The full paper is at https://arxiv.org/pdf/1704.06369.pdf.
It's typical nonsense from bad/confusing notation. $L$ is being used to denote two different functions here, one defined on all of space, one defined on the unit sphere. Let's rewrite. Start with $$ L : R^n \to R $$ and define $$ N : R^n \to S^{n-1} : x \mapsto \frac{x}{\|x\|}. $$ Now let $$ H: R^n \to R : x \mapsto L(N(x)). $$
(This is what the paper means by $L(\bar{x})$.)
Now the chain rule says that $$ DH(x) = DL( N(x)) \circ DN(x) $$ (Here I'm using "DH(x)" to denote the derivative transformation for the function $H$ at the point $x$.)
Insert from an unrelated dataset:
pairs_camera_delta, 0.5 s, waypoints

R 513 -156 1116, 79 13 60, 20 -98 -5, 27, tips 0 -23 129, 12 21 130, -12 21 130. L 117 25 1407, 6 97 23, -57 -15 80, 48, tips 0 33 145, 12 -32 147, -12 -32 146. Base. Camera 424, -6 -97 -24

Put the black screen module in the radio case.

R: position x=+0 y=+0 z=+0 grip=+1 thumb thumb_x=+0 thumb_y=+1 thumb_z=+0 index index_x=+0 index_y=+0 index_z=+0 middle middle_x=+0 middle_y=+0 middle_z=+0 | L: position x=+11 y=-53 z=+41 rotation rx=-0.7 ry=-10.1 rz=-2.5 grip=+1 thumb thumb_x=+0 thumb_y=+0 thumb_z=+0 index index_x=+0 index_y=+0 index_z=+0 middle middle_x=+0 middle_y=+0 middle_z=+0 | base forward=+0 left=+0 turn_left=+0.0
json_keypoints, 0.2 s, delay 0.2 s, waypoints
What is $DN(x)$? Well, in the $x$ direction, it's zero, for $N(cx) = N(x)$ for any $c \ne 0$ and $x \ne 0$. In short: $N$ is constant along rays from the origin. If $v$ is a vector orthogonal to $x$, then $DN(x)[v] = v / \|x \|$, i.e., in directions orthogonal to $x$, $DN(x)$ is just a scaling transformation. Summary: if we pick an orthogonal basis for $R^n$ consisting of $$ x, v_1, \ldots, v_{n-1} $$ where all the $v_i$ are, of course, orthogonal to $x$, hence tangent to the unit sphere at $N(x)$, then the matrix of $DN(x)$ in this basis will be $$ \pmatrix{ 0 & 0 & 0 & \ldots \\ 0 & k & 0 & \ldots \\ 0 & 0 & k & \ldots \\ \ldots & \ldots & \ldots & \ldots \\ \ldots & \ldots & 0 & k } $$ where $k = \frac{1}{\|x\|}$.
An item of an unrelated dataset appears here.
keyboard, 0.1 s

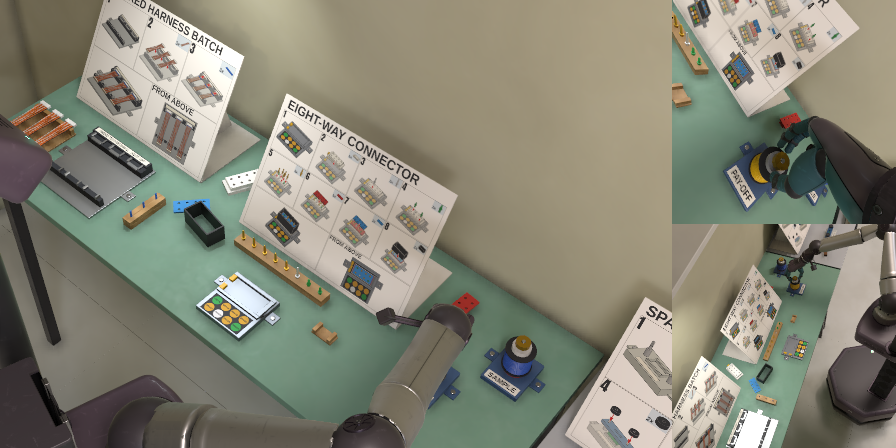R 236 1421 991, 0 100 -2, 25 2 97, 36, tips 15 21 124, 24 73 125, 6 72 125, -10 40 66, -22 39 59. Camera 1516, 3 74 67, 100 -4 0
Now the claim --- that $DH$ is the projection of $DL$ onto the tangent space at $N(x)$ --- is a bit clearer, although perhaps a little misleading. For any vector $v$, $DN(x)[v]$ projects $v$ to be perpendicular to $x$, but also scales it by $1/\|x\|$. Then applying $DL$ to that resulting vector is what's mean by "projecting DL onto the tangent space."
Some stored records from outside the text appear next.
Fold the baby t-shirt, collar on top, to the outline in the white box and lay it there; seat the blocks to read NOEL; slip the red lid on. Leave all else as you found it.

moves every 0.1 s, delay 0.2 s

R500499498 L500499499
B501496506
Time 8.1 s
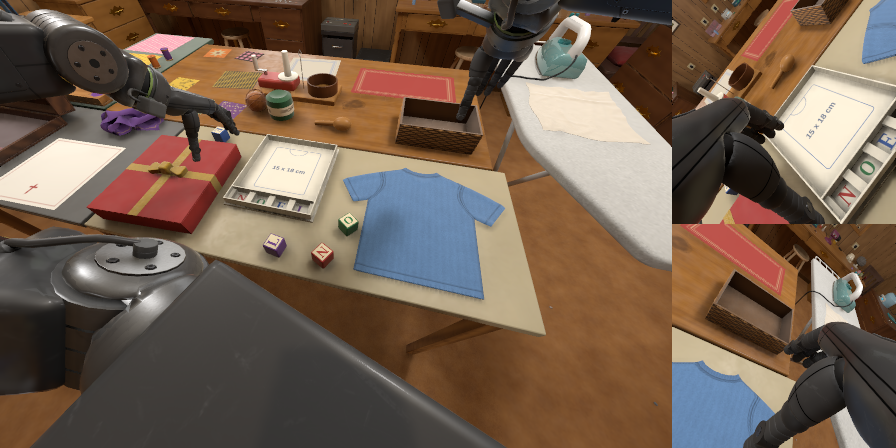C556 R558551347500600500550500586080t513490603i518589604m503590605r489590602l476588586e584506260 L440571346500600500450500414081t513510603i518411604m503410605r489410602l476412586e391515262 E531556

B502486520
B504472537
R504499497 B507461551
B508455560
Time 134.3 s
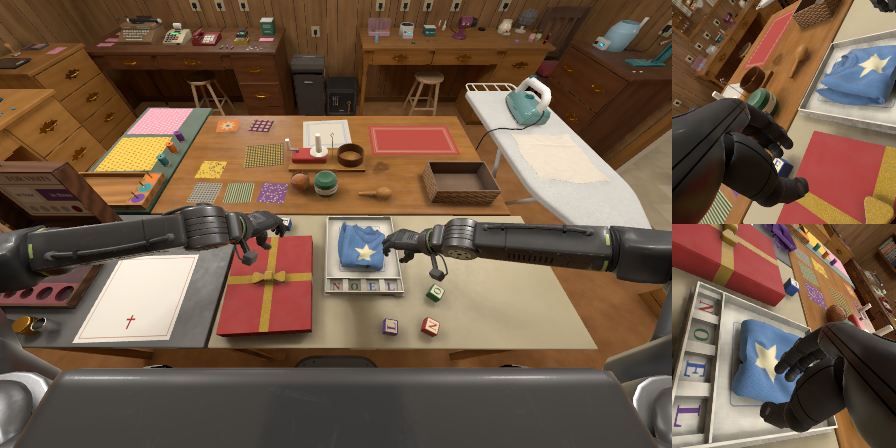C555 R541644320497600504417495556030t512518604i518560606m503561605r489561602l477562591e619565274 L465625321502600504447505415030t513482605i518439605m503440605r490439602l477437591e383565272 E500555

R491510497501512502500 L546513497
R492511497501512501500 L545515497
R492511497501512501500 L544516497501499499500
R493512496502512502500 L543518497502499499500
Post-comment addition: $$\newcommand{\bx}{{\mathbf x}}\newcommand{\bv}{{\mathbf v}}$$ Let me try to make clear the description of $DN(\bx)$ by an example in 3-space. I'll use a boldface $bx$ to denote the coordinate triple $(x, y, z)$. I'll assume that all points I mention are away from the origin, so that $\| \bx \| > 0$.
The formula for $N(\bx)$ is $$ N(x, y, z) = \frac{1}{\sqrt{x^2 + y^2 + z^2}}(x, y, z) $$ The first coordinate is $x(x^2 + y^2 + z^2)^{-1/2}$, and the derivatives of that with respect to $x, y,$ and $z$ are $$ \pmatrix{ (x^2 + y^2 + z^2)^{-1/2} - x^2 (x^2 + y^2 + z^2)^{-3/2}\\ -xy(x^2 + y^2 + z^2)^{-3/2}\\ -xz(x^2 + y^2 + z^2)^{-3/2} } = (x^2 + y^2 + z^2)^{-3/2} \pmatrix{ ( y^2 + z^2)\\ -xy\\ -xz }. $$ The other two terms are similar, yielding $$ DN(x, y, z) = (x^2 + y^2 + z^2)^{-3/2} \pmatrix{ ( y^2 + z^2) & -xy & -xz\\ - xy & (x^2 + z^2) & -yz\\ -xz & -yz & (x^2 + y^2) }. $$ Let's take $\bx_0 = (0, 3, 0)$, so $\| \bx_0 \| = 3$. Then $$ DN(\bx_0) = \frac{1}{27} \pmatrix{ 9 & 0 & 0\\ 0 & 0 & 0\\ 0 & 0 & 9 } = \frac{1}{3} \pmatrix{ 1 & 0 & 0\\ 0 & 0 & 0\\ 0 & 0 & 1 }. $$
This is a linear transformation of 3-space. If we apply it to the vector $\bv_0$ that points in the direction of $\bx_0$, i.e., $$ \bv_0 = \pmatrix{0\\ 1\\ 0} $$ we get $$ DN(\bx_0)(\bv_0) = \frac{1}{27} \pmatrix{ 9 & 0 & 0\\ 0 & 18 & 0\\ 0 & 0 & 9 }\pmatrix{0, 1, 0} = \pmatrix{0\\ 0\\ 0}. $$ If we pick two more vectors orthogonal to $\bv_0$, namely $$ \bv_1 = \pmatrix{1\\0\\0}, \bv_2 = \pmatrix{0\\0\\1}, $$ and multiply each by the matrix above, we get $$ DN(\bx_0)[\bv_1] = \frac{1}{3} \bv_1 \\ DN(\bx_0)[\bv_2] = \frac{1}{3} \bv_2, $$ which you can verify by multiplying out things yourself. Thus in the $\bv_0, \bv_1, \bv_2$ basis, the matrix for $DN(\bx_0)$ is $$ \pmatrix{0 & 0 & 0\\ 0 & \frac{1}{3}& 0 \\ 0 & 0 & \frac{1}{3}}, $$ exactly as promised.